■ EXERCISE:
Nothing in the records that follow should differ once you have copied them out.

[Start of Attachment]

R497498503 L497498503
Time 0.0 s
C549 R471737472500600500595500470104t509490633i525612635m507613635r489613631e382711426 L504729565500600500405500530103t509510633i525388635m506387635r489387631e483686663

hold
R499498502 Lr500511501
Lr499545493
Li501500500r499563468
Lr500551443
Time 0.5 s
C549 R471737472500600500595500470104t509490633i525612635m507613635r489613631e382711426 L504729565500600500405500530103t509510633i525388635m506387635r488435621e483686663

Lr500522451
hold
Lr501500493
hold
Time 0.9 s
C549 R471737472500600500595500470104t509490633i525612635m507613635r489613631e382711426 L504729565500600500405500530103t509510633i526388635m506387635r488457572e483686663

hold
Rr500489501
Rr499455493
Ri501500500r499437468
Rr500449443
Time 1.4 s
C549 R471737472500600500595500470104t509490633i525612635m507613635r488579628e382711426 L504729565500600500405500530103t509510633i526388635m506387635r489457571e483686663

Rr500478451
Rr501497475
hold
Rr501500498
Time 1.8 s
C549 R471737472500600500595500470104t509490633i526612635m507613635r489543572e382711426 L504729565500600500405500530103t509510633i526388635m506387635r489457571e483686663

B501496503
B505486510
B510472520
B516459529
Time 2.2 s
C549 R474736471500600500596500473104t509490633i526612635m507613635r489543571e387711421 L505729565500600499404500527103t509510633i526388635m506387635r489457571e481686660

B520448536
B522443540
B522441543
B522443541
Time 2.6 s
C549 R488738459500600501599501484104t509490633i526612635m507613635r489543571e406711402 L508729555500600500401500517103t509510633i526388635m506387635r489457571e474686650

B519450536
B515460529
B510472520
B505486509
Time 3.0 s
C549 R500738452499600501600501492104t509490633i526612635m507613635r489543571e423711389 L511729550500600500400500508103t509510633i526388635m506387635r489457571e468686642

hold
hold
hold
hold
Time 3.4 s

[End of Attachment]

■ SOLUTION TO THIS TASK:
R497498503 L497498503
Time 0.0 s
C549 R471737472500600500595500470104t509490633i525612635m507613635r489613631e382711426 L504729565500600500405500530103t509510633i525388635m506387635r489387631e483686663

hold
R499498502 Lr500511501
Lr499545493
Li501500500r499563468
Lr500551443
Time 0.5 s
C549 R471737472500600500595500470104t509490633i525612635m507613635r489613631e382711426 L504729565500600500405500530103t509510633i525388635m506387635r488435621e483686663

Lr500522451
hold
Lr501500493
hold
Time 0.9 s
C549 R471737472500600500595500470104t509490633i525612635m507613635r489613631e382711426 L504729565500600500405500530103t509510633i526388635m506387635r488457572e483686663

hold
Rr500489501
Rr499455493
Ri501500500r499437468
Rr500449443
Time 1.4 s
C549 R471737472500600500595500470104t509490633i525612635m507613635r488579628e382711426 L504729565500600500405500530103t509510633i526388635m506387635r489457571e483686663

Rr500478451
Rr501497475
hold
Rr501500498
Time 1.8 s
C549 R471737472500600500595500470104t509490633i526612635m507613635r489543572e382711426 L504729565500600500405500530103t509510633i526388635m506387635r489457571e483686663

B501496503
B505486510
B510472520
B516459529
Time 2.2 s
C549 R474736471500600500596500473104t509490633i526612635m507613635r489543571e387711421 L505729565500600499404500527103t509510633i526388635m506387635r489457571e481686660

B520448536
B522443540
B522441543
B522443541
Time 2.6 s
C549 R488738459500600501599501484104t509490633i526612635m507613635r489543571e406711402 L508729555500600500401500517103t509510633i526388635m506387635r489457571e474686650

B519450536
B515460529
B510472520
B505486509
Time 3.0 s
C549 R500738452499600501600501492104t509490633i526612635m507613635r489543571e423711389 L511729550500600500400500508103t509510633i526388635m506387635r489457571e468686642

hold
hold
hold
hold
Time 3.4 s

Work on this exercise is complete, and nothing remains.